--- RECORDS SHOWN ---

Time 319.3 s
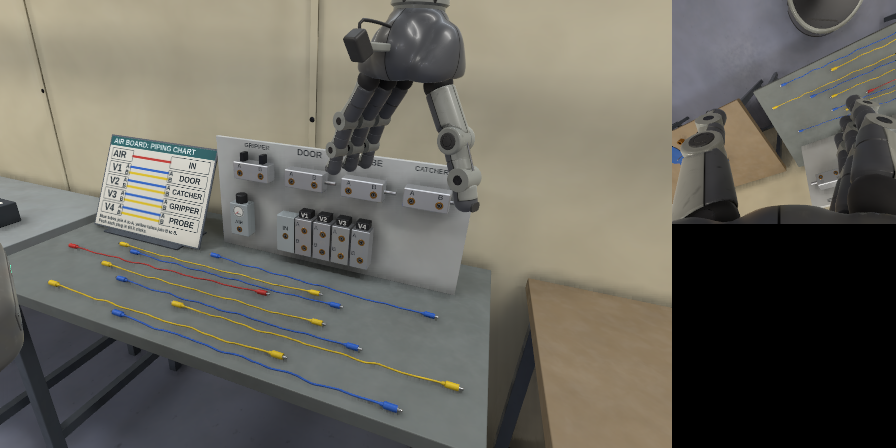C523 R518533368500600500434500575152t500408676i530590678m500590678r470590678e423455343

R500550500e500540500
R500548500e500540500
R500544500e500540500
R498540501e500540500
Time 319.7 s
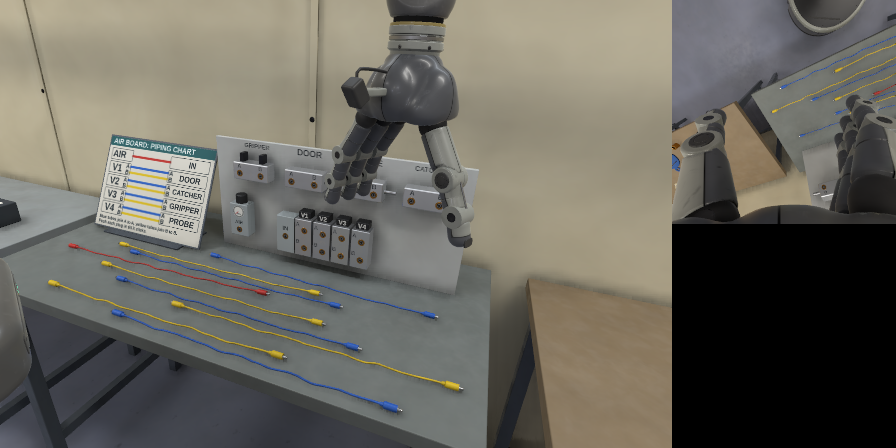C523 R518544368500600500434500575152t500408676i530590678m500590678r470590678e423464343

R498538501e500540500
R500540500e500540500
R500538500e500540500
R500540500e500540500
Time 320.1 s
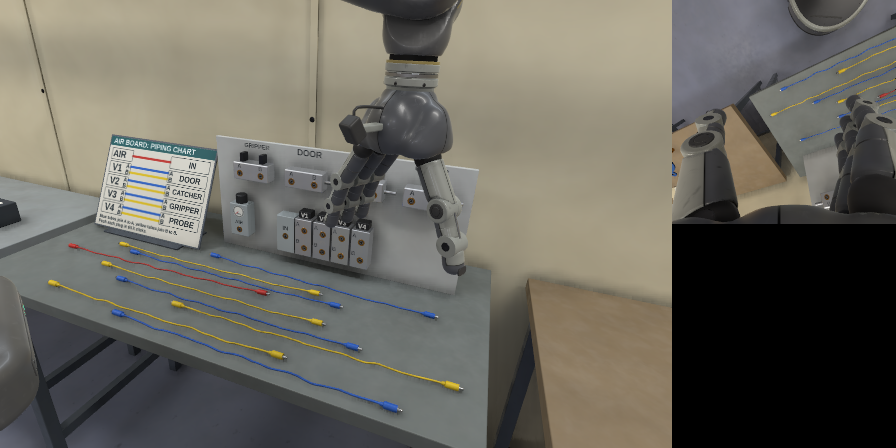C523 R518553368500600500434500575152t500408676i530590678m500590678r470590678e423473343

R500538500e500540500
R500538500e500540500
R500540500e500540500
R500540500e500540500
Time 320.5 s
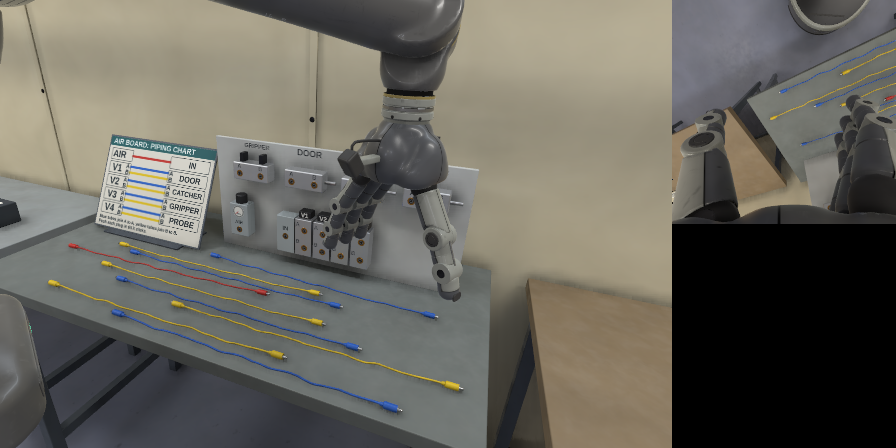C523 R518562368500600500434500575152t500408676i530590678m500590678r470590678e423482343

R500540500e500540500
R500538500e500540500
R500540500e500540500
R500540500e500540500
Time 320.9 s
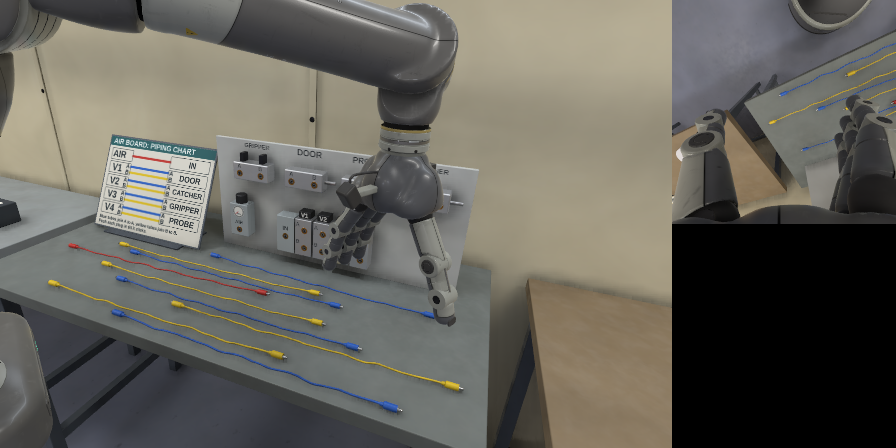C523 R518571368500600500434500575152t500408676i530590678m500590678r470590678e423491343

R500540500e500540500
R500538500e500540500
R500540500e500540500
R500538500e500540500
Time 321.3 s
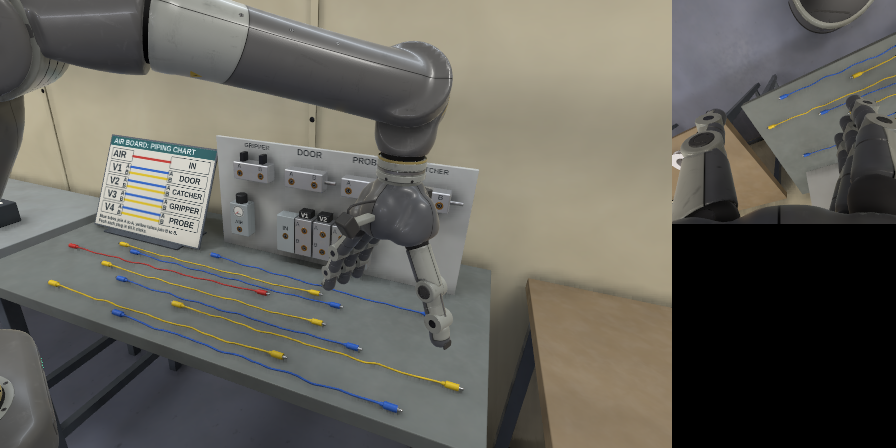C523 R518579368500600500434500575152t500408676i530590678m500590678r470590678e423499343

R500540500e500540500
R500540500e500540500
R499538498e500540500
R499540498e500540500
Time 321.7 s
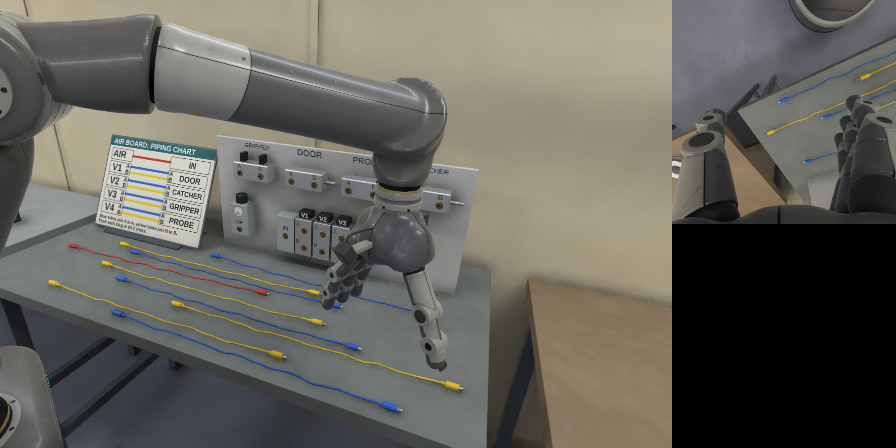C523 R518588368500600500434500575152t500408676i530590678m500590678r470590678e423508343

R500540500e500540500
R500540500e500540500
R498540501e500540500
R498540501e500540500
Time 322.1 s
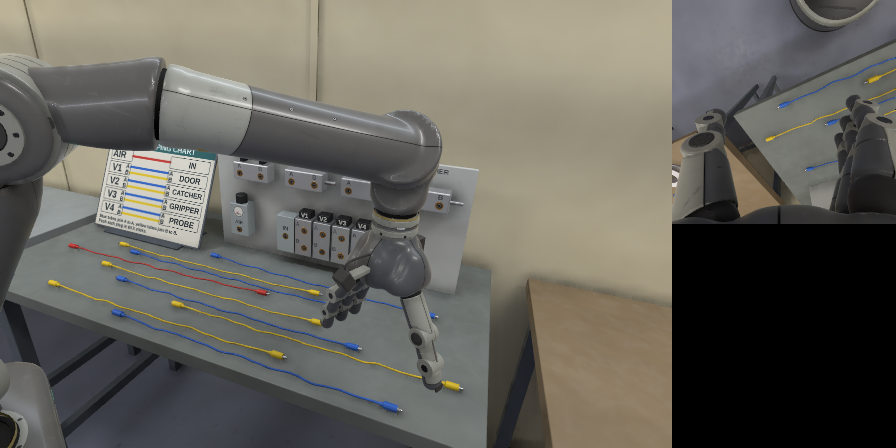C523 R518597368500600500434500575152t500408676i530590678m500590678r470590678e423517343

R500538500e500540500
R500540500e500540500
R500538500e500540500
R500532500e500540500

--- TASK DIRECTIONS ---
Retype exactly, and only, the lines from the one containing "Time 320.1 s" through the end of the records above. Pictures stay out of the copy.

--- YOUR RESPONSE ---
Time 320.1 s
C523 R518553368500600500434500575152t500408676i530590678m500590678r470590678e423473343

R500538500e500540500
R500538500e500540500
R500540500e500540500
R500540500e500540500
Time 320.5 s
C523 R518562368500600500434500575152t500408676i530590678m500590678r470590678e423482343

R500540500e500540500
R500538500e500540500
R500540500e500540500
R500540500e500540500
Time 320.9 s
C523 R518571368500600500434500575152t500408676i530590678m500590678r470590678e423491343

R500540500e500540500
R500538500e500540500
R500540500e500540500
R500538500e500540500
Time 321.3 s
C523 R518579368500600500434500575152t500408676i530590678m500590678r470590678e423499343

R500540500e500540500
R500540500e500540500
R499538498e500540500
R499540498e500540500
Time 321.7 s
C523 R518588368500600500434500575152t500408676i530590678m500590678r470590678e423508343

R500540500e500540500
R500540500e500540500
R498540501e500540500
R498540501e500540500
Time 322.1 s
C523 R518597368500600500434500575152t500408676i530590678m500590678r470590678e423517343

R500538500e500540500
R500540500e500540500
R500538500e500540500
R500532500e500540500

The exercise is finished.